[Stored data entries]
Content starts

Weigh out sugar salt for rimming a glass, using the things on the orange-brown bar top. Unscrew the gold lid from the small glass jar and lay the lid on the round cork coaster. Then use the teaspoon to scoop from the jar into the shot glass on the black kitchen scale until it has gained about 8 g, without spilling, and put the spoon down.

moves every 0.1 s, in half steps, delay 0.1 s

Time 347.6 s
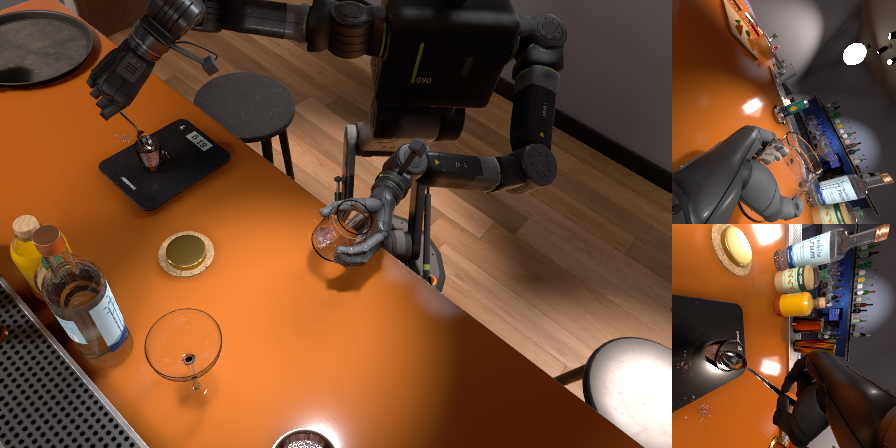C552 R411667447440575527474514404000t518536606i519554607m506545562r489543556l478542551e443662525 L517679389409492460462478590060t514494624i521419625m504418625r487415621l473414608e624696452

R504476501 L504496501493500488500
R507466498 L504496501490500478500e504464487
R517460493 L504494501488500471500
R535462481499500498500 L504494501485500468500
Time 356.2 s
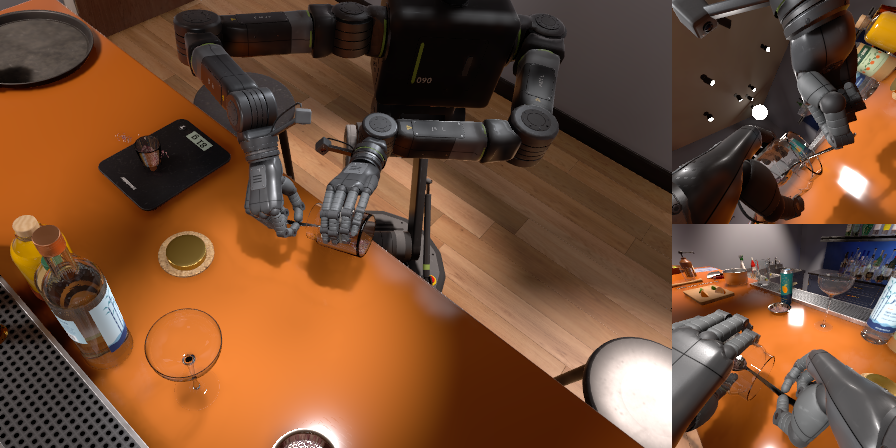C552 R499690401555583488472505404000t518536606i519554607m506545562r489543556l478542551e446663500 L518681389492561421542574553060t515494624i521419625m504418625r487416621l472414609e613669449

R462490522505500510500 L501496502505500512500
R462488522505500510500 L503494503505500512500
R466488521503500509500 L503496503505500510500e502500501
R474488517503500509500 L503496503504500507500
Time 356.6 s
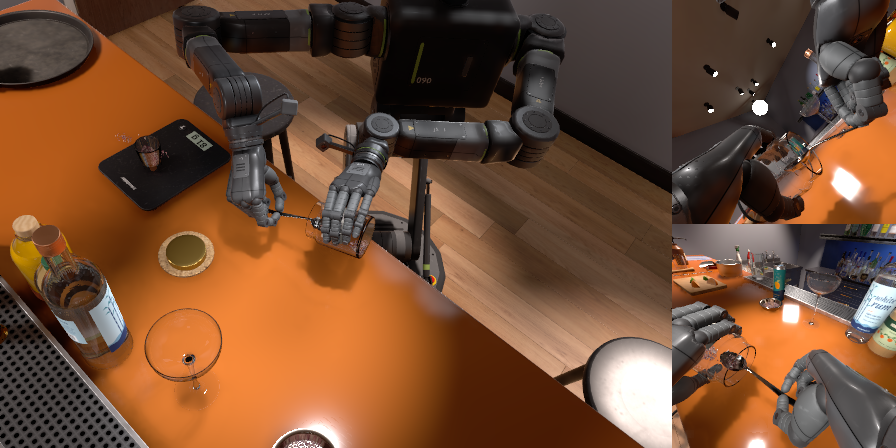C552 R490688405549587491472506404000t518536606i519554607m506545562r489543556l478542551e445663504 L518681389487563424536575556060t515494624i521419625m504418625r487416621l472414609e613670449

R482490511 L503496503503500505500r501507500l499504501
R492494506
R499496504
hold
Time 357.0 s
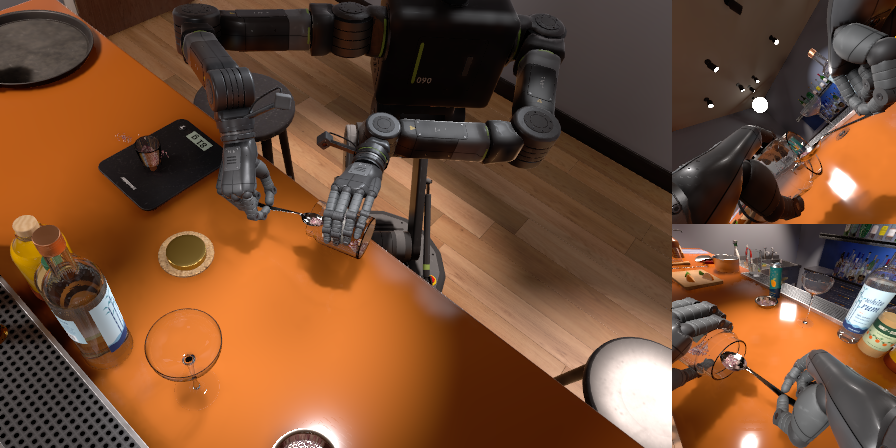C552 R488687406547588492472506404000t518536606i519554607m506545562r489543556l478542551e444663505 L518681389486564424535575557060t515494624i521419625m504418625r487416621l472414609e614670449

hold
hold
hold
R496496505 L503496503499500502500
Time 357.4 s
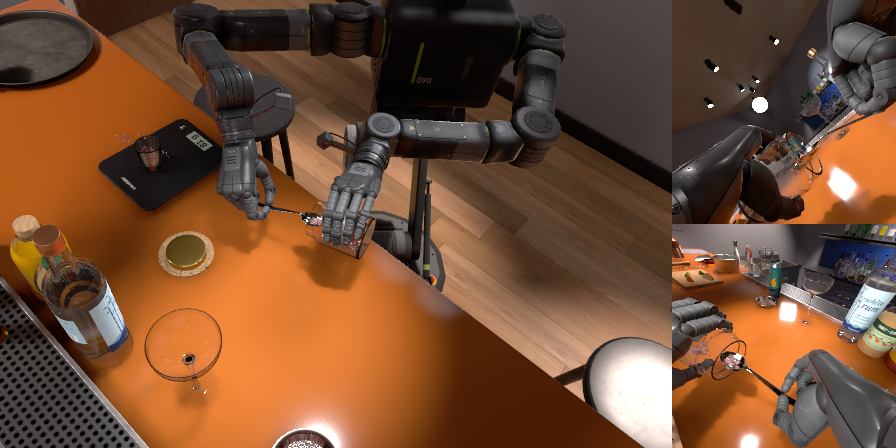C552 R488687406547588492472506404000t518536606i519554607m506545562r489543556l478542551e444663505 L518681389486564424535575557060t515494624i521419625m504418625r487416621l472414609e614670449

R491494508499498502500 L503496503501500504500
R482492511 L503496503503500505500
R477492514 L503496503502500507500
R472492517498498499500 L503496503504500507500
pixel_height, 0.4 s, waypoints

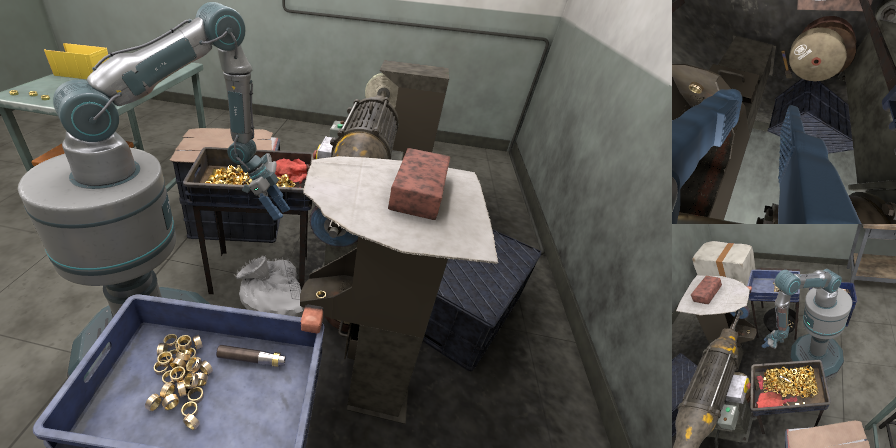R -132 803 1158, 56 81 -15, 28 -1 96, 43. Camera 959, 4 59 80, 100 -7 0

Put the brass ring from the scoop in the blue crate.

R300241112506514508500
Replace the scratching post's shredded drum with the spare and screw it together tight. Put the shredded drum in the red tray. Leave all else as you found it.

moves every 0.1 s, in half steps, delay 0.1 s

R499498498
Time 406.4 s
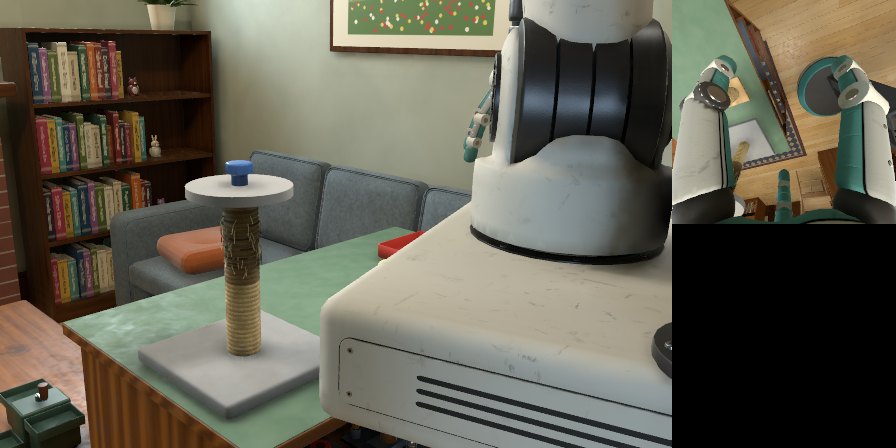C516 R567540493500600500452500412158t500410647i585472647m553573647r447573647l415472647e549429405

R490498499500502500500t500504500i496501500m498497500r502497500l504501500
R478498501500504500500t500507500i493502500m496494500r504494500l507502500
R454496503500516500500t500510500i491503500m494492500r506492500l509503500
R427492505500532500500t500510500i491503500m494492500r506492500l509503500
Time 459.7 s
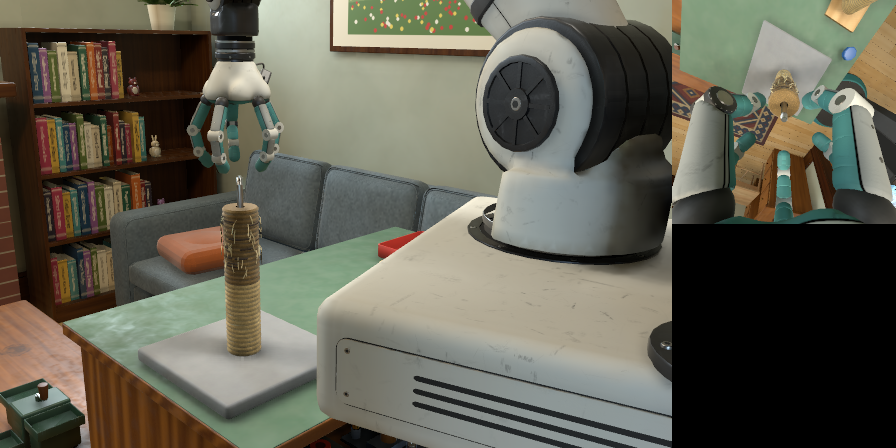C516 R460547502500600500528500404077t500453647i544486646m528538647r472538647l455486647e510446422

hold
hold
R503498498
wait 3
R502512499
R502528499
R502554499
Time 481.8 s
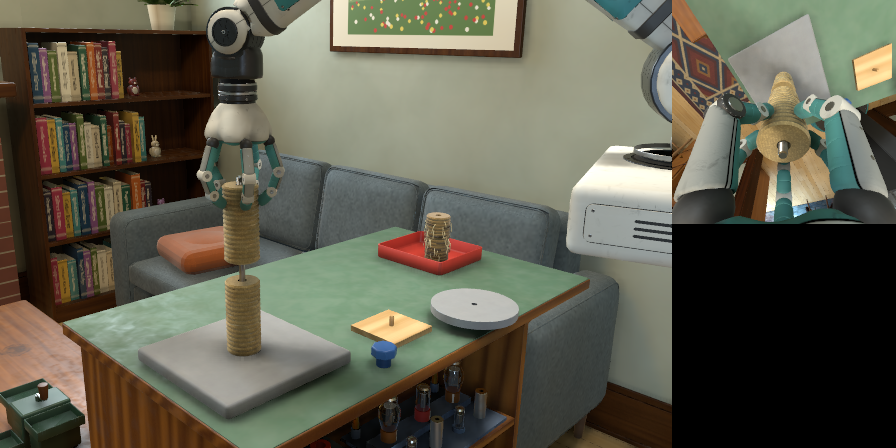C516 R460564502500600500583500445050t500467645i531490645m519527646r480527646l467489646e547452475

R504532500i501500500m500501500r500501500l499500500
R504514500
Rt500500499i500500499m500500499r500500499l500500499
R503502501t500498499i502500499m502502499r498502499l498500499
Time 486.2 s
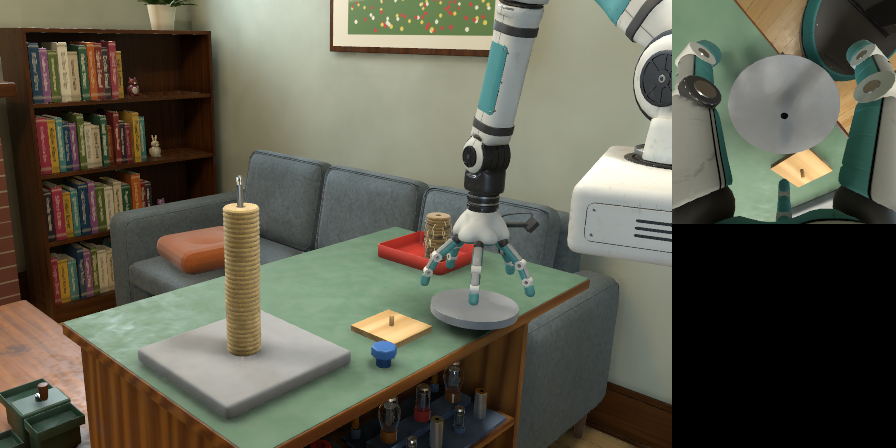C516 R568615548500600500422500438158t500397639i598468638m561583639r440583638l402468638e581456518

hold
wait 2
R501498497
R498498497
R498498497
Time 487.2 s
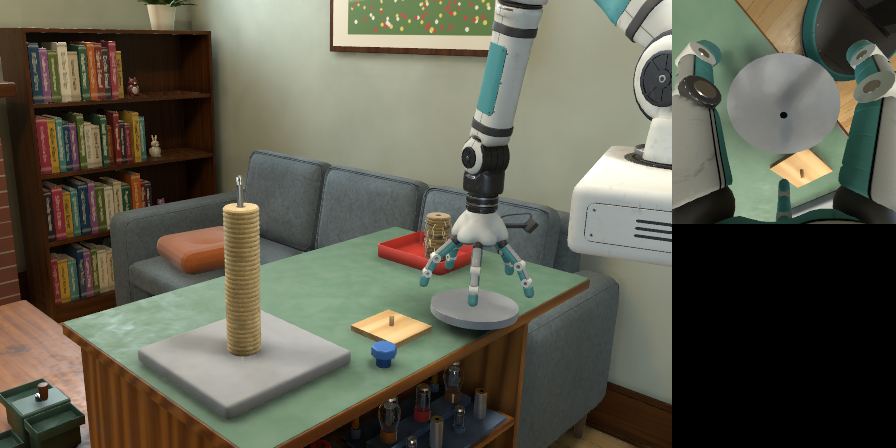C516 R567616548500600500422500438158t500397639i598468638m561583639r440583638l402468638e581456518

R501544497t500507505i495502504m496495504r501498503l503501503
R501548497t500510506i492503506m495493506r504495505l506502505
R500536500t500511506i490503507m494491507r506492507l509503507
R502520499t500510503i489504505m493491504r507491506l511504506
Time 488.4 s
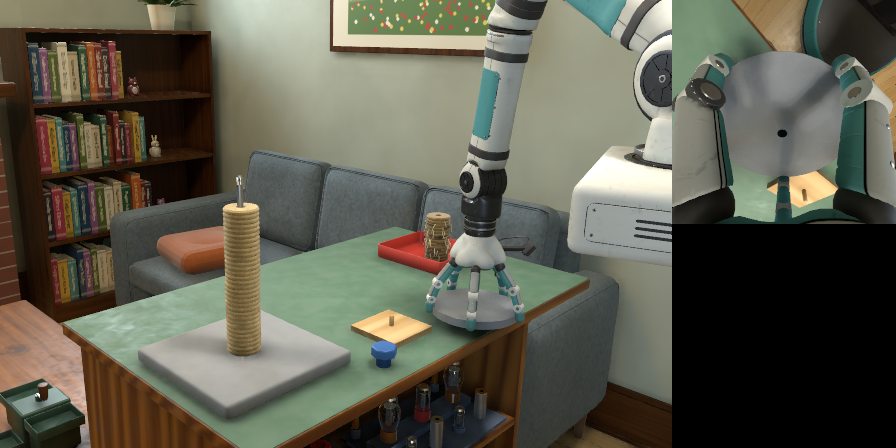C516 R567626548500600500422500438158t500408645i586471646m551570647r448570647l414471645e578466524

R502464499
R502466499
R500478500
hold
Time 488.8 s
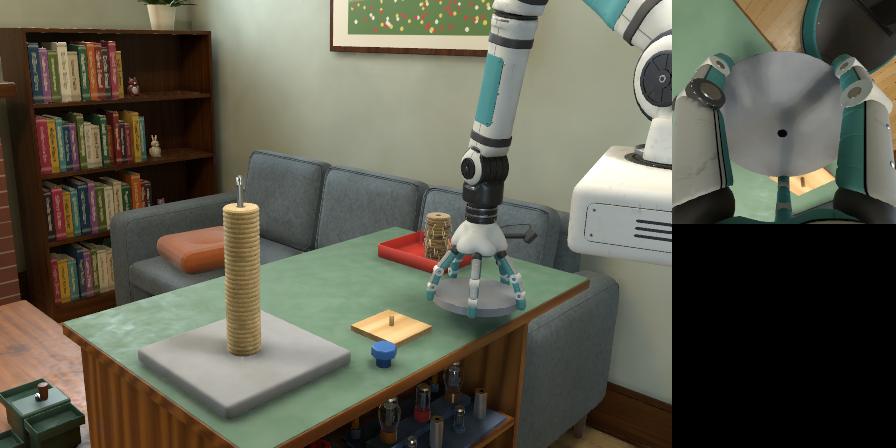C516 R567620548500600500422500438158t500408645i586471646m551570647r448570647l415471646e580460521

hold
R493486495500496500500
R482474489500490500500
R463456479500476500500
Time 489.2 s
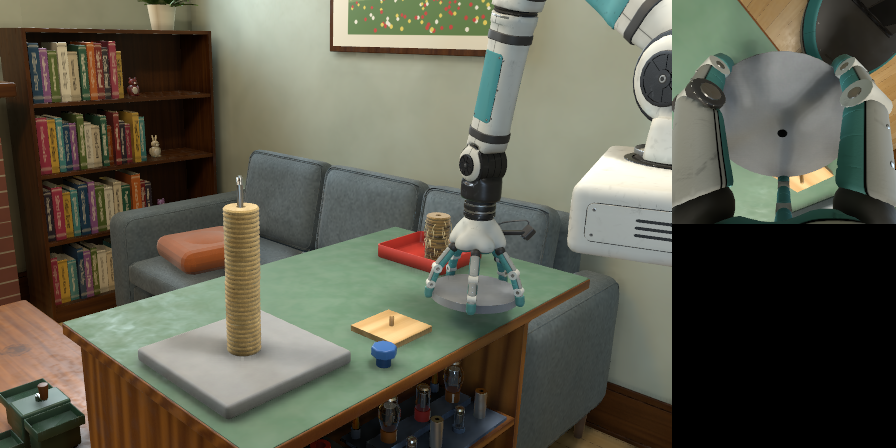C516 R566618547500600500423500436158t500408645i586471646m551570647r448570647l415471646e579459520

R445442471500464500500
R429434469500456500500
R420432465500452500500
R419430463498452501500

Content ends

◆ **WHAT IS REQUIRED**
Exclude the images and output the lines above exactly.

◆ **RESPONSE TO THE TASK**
Weigh out sugar salt for rimming a glass, using the things on the orange-brown bar top. Unscrew the gold lid from the small glass jar and lay the lid on the round cork coaster. Then use the teaspoon to scoop from the jar into the shot glass on the black kitchen scale until it has gained about 8 g, without spilling, and put the spoon down.

moves every 0.1 s, in half steps, delay 0.1 s

Time 347.6 s
C552 R411667447440575527474514404000t518536606i519554607m506545562r489543556l478542551e443662525 L517679389409492460462478590060t514494624i521419625m504418625r487415621l473414608e624696452

R504476501 L504496501493500488500
R507466498 L504496501490500478500e504464487
R517460493 L504494501488500471500
R535462481499500498500 L504494501485500468500
Time 356.2 s
C552 R499690401555583488472505404000t518536606i519554607m506545562r489543556l478542551e446663500 L518681389492561421542574553060t515494624i521419625m504418625r487416621l472414609e613669449

R462490522505500510500 L501496502505500512500
R462488522505500510500 L503494503505500512500
R466488521503500509500 L503496503505500510500e502500501
R474488517503500509500 L503496503504500507500
Time 356.6 s
C552 R490688405549587491472506404000t518536606i519554607m506545562r489543556l478542551e445663504 L518681389487563424536575556060t515494624i521419625m504418625r487416621l472414609e613670449

R482490511 L503496503503500505500r501507500l499504501
R492494506
R499496504
hold
Time 357.0 s
C552 R488687406547588492472506404000t518536606i519554607m506545562r489543556l478542551e444663505 L518681389486564424535575557060t515494624i521419625m504418625r487416621l472414609e614670449

hold
hold
hold
R496496505 L503496503499500502500
Time 357.4 s
C552 R488687406547588492472506404000t518536606i519554607m506545562r489543556l478542551e444663505 L518681389486564424535575557060t515494624i521419625m504418625r487416621l472414609e614670449

R491494508499498502500 L503496503501500504500
R482492511 L503496503503500505500
R477492514 L503496503502500507500
R472492517498498499500 L503496503504500507500
pixel_height, 0.4 s, waypoints

R -132 803 1158, 56 81 -15, 28 -1 96, 43. Camera 959, 4 59 80, 100 -7 0

Put the brass ring from the scoop in the blue crate.

R300241112506514508500
Replace the scratching post's shredded drum with the spare and screw it together tight. Put the shredded drum in the red tray. Leave all else as you found it.

moves every 0.1 s, in half steps, delay 0.1 s

R499498498
Time 406.4 s
C516 R567540493500600500452500412158t500410647i585472647m553573647r447573647l415472647e549429405

R490498499500502500500t500504500i496501500m498497500r502497500l504501500
R478498501500504500500t500507500i493502500m496494500r504494500l507502500
R454496503500516500500t500510500i491503500m494492500r506492500l509503500
R427492505500532500500t500510500i491503500m494492500r506492500l509503500
Time 459.7 s
C516 R460547502500600500528500404077t500453647i544486646m528538647r472538647l455486647e510446422

hold
hold
R503498498
wait 3
R502512499
R502528499
R502554499
Time 481.8 s
C516 R460564502500600500583500445050t500467645i531490645m519527646r480527646l467489646e547452475

R504532500i501500500m500501500r500501500l499500500
R504514500
Rt500500499i500500499m500500499r500500499l500500499
R503502501t500498499i502500499m502502499r498502499l498500499
Time 486.2 s
C516 R568615548500600500422500438158t500397639i598468638m561583639r440583638l402468638e581456518

hold
wait 2
R501498497
R498498497
R498498497
Time 487.2 s
C516 R567616548500600500422500438158t500397639i598468638m561583639r440583638l402468638e581456518

R501544497t500507505i495502504m496495504r501498503l503501503
R501548497t500510506i492503506m495493506r504495505l506502505
R500536500t500511506i490503507m494491507r506492507l509503507
R502520499t500510503i489504505m493491504r507491506l511504506
Time 488.4 s
C516 R567626548500600500422500438158t500408645i586471646m551570647r448570647l414471645e578466524

R502464499
R502466499
R500478500
hold
Time 488.8 s
C516 R567620548500600500422500438158t500408645i586471646m551570647r448570647l415471646e580460521

hold
R493486495500496500500
R482474489500490500500
R463456479500476500500
Time 489.2 s
C516 R566618547500600500423500436158t500408645i586471646m551570647r448570647l415471646e579459520

R445442471500464500500
R429434469500456500500
R420432465500452500500
R419430463498452501500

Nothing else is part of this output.